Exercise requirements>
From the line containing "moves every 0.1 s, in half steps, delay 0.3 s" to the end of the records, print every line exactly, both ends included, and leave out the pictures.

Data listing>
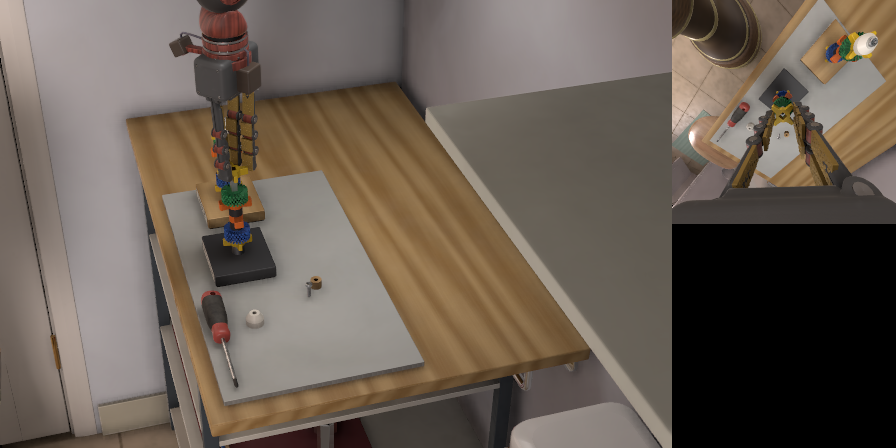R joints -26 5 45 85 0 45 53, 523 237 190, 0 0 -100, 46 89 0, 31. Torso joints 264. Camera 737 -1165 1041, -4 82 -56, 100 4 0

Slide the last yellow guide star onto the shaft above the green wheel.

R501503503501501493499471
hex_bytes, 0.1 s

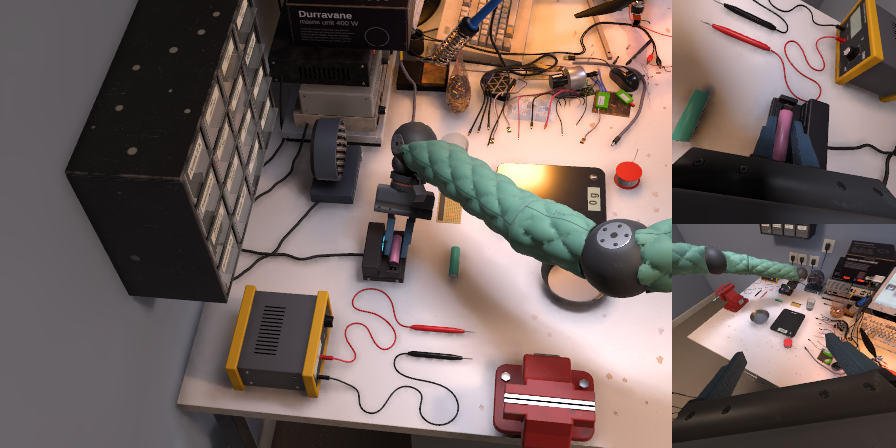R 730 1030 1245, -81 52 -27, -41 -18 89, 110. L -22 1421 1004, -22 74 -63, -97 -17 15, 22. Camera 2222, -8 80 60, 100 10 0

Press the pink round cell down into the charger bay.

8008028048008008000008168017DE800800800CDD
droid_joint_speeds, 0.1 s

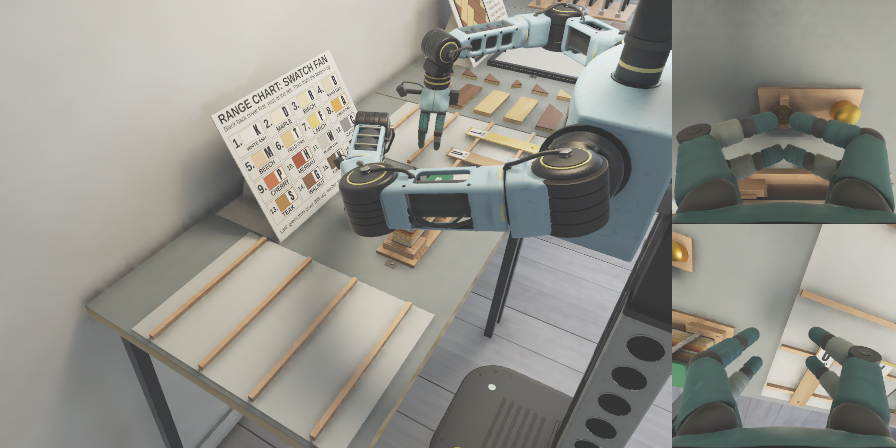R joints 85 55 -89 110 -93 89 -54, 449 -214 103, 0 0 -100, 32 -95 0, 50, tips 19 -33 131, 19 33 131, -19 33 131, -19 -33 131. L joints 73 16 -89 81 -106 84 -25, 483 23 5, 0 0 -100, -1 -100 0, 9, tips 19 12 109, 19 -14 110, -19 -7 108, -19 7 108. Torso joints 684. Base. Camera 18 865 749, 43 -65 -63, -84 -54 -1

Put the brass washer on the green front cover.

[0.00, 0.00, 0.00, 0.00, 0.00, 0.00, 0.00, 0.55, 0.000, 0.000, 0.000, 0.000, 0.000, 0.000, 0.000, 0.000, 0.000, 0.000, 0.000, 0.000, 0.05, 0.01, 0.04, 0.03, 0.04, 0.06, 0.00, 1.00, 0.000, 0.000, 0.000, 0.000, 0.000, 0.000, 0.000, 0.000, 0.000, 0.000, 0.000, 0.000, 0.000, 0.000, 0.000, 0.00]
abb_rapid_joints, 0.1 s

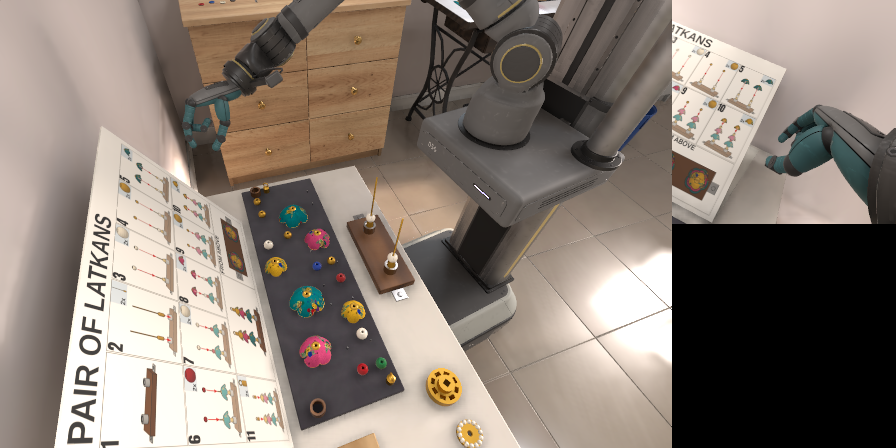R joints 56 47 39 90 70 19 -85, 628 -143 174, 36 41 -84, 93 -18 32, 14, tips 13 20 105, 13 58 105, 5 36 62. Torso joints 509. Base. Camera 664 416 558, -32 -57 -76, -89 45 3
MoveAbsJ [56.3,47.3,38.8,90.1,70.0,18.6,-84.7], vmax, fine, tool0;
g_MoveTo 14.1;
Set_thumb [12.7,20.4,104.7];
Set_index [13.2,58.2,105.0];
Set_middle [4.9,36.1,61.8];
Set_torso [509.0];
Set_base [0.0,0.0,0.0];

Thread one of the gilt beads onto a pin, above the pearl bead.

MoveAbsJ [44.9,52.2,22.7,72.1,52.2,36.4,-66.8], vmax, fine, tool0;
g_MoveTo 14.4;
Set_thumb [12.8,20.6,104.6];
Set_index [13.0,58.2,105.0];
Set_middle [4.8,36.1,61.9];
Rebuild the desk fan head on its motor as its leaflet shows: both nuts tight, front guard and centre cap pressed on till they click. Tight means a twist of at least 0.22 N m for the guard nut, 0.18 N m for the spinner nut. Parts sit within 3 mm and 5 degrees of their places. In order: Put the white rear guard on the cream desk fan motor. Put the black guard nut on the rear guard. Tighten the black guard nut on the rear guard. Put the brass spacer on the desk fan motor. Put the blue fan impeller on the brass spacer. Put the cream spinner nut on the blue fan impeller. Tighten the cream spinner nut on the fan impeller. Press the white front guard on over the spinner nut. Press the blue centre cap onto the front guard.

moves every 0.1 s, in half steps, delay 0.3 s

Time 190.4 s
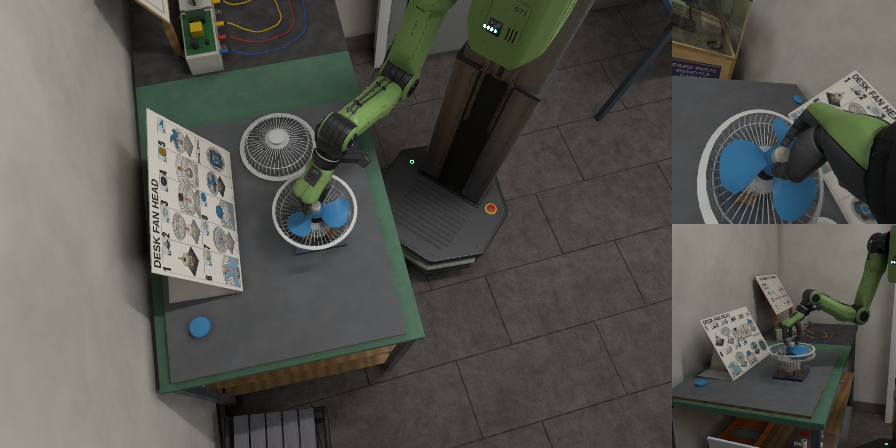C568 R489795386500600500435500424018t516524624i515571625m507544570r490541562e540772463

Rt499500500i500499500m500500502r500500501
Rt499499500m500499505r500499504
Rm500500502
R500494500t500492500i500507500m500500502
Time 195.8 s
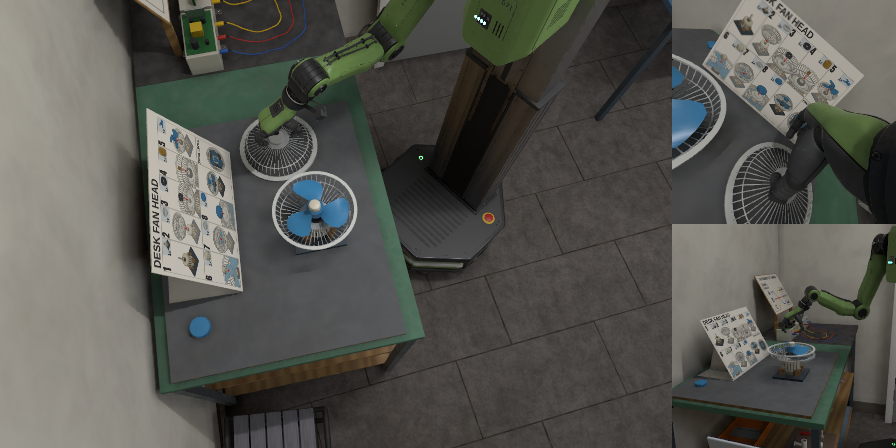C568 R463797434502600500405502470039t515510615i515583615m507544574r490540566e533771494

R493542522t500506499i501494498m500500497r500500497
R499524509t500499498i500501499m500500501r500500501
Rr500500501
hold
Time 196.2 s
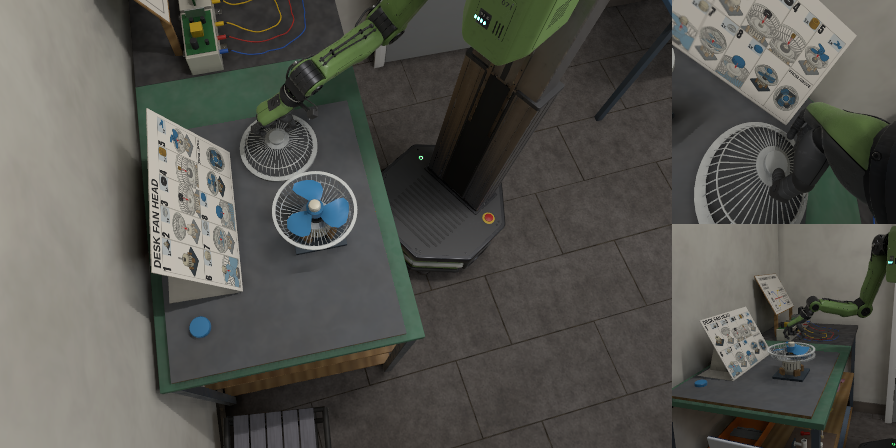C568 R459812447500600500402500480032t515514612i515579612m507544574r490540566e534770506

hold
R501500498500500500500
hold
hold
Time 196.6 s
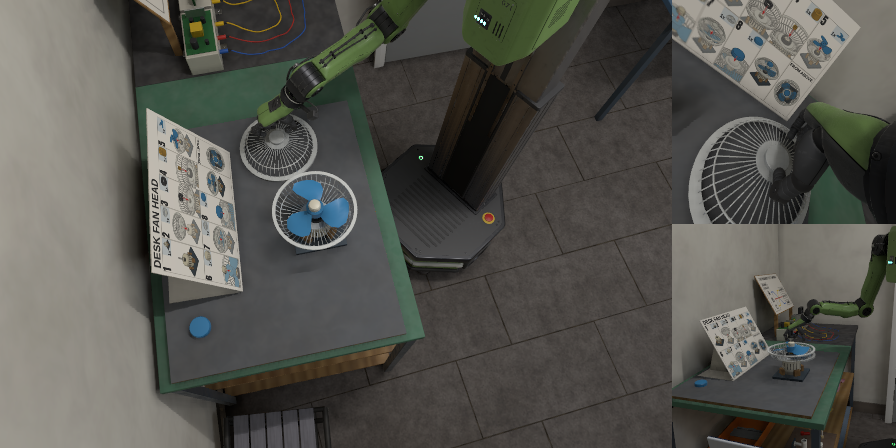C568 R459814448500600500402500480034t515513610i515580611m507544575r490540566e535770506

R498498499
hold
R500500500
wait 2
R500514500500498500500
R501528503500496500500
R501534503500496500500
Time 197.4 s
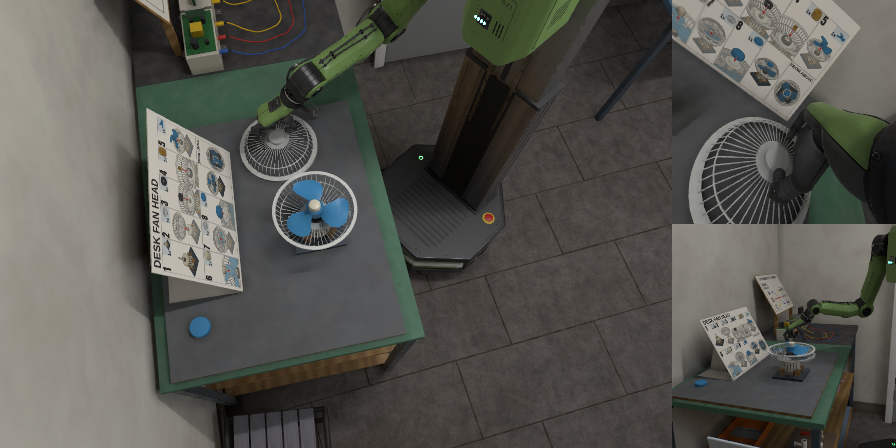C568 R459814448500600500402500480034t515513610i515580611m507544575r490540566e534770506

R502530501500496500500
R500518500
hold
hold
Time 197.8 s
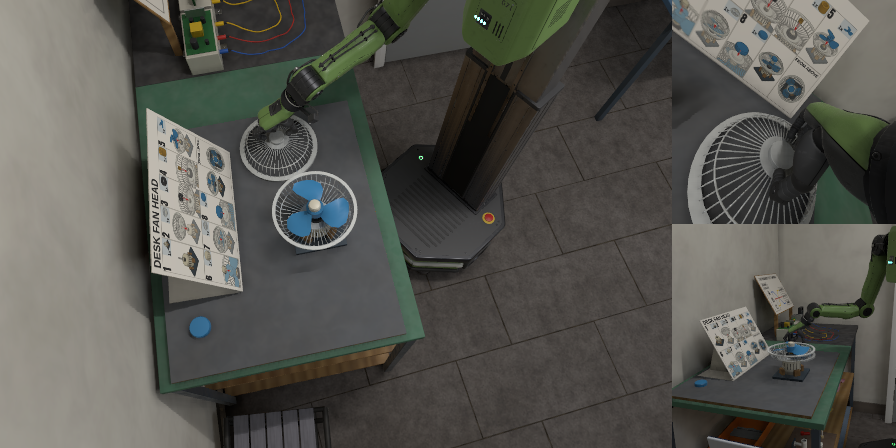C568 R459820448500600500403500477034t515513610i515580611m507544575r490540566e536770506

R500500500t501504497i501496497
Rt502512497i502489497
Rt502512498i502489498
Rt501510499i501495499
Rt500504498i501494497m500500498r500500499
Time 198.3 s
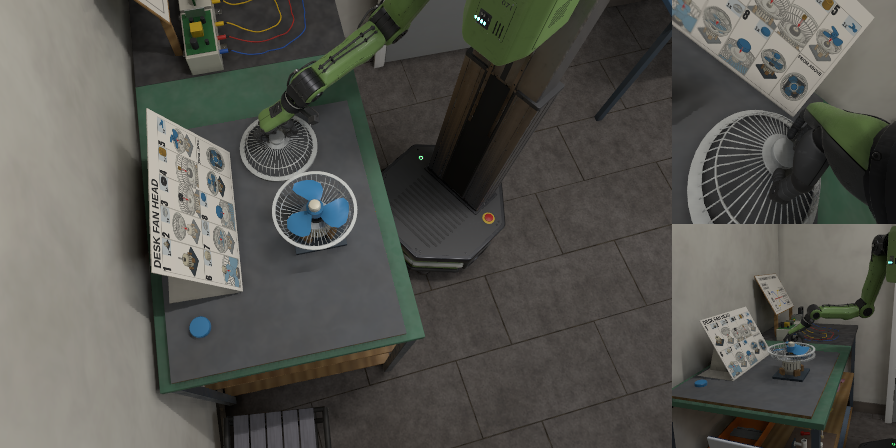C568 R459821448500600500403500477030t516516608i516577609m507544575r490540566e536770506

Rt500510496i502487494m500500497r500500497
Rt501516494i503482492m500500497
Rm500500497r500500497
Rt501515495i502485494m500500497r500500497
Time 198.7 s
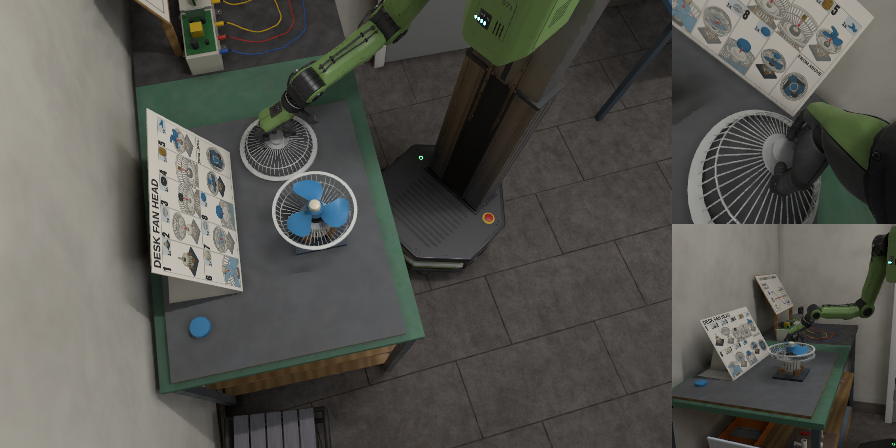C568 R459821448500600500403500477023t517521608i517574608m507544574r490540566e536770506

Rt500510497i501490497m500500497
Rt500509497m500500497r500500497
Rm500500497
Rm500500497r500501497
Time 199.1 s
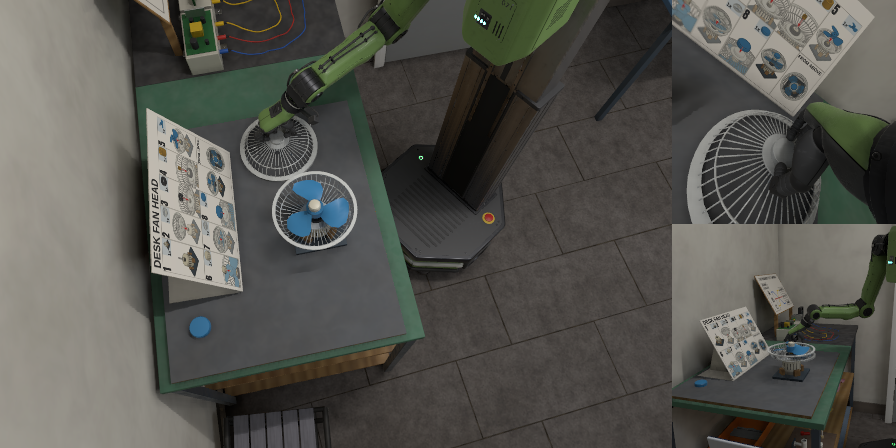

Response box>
moves every 0.1 s, in half steps, delay 0.3 s

Time 190.4 s
C568 R489795386500600500435500424018t516524624i515571625m507544570r490541562e540772463

Rt499500500i500499500m500500502r500500501
Rt499499500m500499505r500499504
Rm500500502
R500494500t500492500i500507500m500500502
Time 195.8 s
C568 R463797434502600500405502470039t515510615i515583615m507544574r490540566e533771494

R493542522t500506499i501494498m500500497r500500497
R499524509t500499498i500501499m500500501r500500501
Rr500500501
hold
Time 196.2 s
C568 R459812447500600500402500480032t515514612i515579612m507544574r490540566e534770506

hold
R501500498500500500500
hold
hold
Time 196.6 s
C568 R459814448500600500402500480034t515513610i515580611m507544575r490540566e535770506

R498498499
hold
R500500500
wait 2
R500514500500498500500
R501528503500496500500
R501534503500496500500
Time 197.4 s
C568 R459814448500600500402500480034t515513610i515580611m507544575r490540566e534770506

R502530501500496500500
R500518500
hold
hold
Time 197.8 s
C568 R459820448500600500403500477034t515513610i515580611m507544575r490540566e536770506

R500500500t501504497i501496497
Rt502512497i502489497
Rt502512498i502489498
Rt501510499i501495499
Rt500504498i501494497m500500498r500500499
Time 198.3 s
C568 R459821448500600500403500477030t516516608i516577609m507544575r490540566e536770506

Rt500510496i502487494m500500497r500500497
Rt501516494i503482492m500500497
Rm500500497r500500497
Rt501515495i502485494m500500497r500500497
Time 198.7 s
C568 R459821448500600500403500477023t517521608i517574608m507544574r490540566e536770506

Rt500510497i501490497m500500497
Rt500509497m500500497r500500497
Rm500500497
Rm500500497r500501497
Time 199.1 s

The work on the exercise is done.